Say I have an IO-bound task. I\'m using WithDegreeOfParallelism = 10 and WithExecution = ForceParallelism mode, but still the query only uses two threads. Why?
I und
I would agree to Rory, except IO. Haven't tested with disk IO, but network IO definitively may be more effective with more threads, than there are cores on CPU.
Simple test (it would be more correct to run test with each thread count several times, as network speed isn't constant, but still) to prove that:
[Test]
public void TestDownloadThreadsImpactToSpeed()
{
var sampleImages = Enumerable.Range(0, 100)
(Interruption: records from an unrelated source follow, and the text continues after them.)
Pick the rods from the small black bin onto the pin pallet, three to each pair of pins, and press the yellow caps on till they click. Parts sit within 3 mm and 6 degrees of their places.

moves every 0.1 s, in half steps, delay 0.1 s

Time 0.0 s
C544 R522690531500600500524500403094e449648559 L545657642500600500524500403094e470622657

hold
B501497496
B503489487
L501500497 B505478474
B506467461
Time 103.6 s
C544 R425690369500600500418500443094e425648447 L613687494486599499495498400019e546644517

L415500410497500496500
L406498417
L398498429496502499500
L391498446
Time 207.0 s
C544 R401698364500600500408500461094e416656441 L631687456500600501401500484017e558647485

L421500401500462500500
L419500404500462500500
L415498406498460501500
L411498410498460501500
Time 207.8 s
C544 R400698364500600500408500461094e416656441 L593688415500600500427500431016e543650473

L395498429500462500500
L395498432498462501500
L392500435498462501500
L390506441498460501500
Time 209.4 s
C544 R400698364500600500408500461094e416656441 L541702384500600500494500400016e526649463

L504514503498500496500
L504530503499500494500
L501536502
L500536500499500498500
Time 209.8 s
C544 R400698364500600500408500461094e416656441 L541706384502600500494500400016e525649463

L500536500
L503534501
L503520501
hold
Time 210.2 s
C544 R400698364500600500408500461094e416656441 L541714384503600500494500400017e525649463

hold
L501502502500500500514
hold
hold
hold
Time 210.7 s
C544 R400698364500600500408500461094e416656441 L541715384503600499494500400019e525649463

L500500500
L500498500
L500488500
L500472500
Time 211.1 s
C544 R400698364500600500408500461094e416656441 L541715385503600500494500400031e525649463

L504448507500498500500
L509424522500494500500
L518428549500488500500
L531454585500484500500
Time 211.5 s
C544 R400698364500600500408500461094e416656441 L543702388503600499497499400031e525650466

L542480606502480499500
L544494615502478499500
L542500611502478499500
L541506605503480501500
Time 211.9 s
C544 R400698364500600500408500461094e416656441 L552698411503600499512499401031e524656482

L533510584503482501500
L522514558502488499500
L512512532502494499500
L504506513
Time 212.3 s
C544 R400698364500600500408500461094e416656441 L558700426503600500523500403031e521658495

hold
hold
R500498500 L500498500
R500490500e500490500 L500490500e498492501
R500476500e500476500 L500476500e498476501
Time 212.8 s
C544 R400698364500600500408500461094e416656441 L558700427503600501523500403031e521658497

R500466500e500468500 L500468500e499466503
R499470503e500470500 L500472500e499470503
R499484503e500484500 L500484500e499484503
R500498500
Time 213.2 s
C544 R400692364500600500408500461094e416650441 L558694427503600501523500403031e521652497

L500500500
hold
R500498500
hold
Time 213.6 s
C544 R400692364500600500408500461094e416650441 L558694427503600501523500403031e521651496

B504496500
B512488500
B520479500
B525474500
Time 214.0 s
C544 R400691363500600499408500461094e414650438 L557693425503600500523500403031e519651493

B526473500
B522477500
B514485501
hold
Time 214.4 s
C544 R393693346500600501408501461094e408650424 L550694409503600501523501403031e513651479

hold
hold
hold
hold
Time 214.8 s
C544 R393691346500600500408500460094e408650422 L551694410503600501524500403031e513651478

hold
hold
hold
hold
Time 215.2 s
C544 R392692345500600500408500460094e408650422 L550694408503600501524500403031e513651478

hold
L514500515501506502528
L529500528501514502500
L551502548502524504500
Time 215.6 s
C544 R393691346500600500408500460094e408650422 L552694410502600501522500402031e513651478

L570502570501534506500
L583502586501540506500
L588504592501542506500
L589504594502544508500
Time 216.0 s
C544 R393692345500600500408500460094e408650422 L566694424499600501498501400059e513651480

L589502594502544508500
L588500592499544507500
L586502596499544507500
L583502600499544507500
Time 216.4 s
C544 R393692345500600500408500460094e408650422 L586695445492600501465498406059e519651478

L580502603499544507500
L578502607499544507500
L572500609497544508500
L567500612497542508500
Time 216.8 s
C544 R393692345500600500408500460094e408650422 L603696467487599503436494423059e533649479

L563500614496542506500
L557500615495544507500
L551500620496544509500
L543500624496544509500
.Select(x => "url to some quite large file from good server which does not have anti DSS stuff.")
.ToArray();
for (int i = 0; i < 8; i++)
{
var start = DateTime.Now;
var threadCount = (int)Math.Pow(2, i);
Parallel.For(0, sampleImages.Length - 1, new ParallelOptions {MaxDegreeOfParallelism = threadCount},
index =>
{
using (var webClient = new WebClient())
{
webClient.DownloadFile(sampleImages[index],
string.Format(@"c:\test\{0}", index));
}
});
Console.WriteLine("Number of threads: {0}, Seconds: {1}", threadCount, (DateTime.Now - start).TotalSeconds);
}
}
Result with 500x500px image from CDN using 8 core machine with SSD was:
Number of threads: 1, Seconds: 25.3904522
Number of threads: 2, Seconds: 10.8986233
Number of threads: 4, Seconds: 9.9325681
Number of threads: 8, Seconds: 3.7352137
Number of threads: 16, Seconds: 3.3071892
Number of threads: 32, Seconds: 3.1421797
Number of threads: 64, Seconds: 3.1161782
Number of threads: 128, Seconds: 3.7272132
Last result has such time i think firstly because we have to download only 100 images :)
Time differences using 8-64 threads isn't that big, but that is on 8 core machine. If it was 2 core machine (cheap enduser notebook), i think forcing to use 8 threads would have more impact, than on 8 core machine forcing to use 64 threads.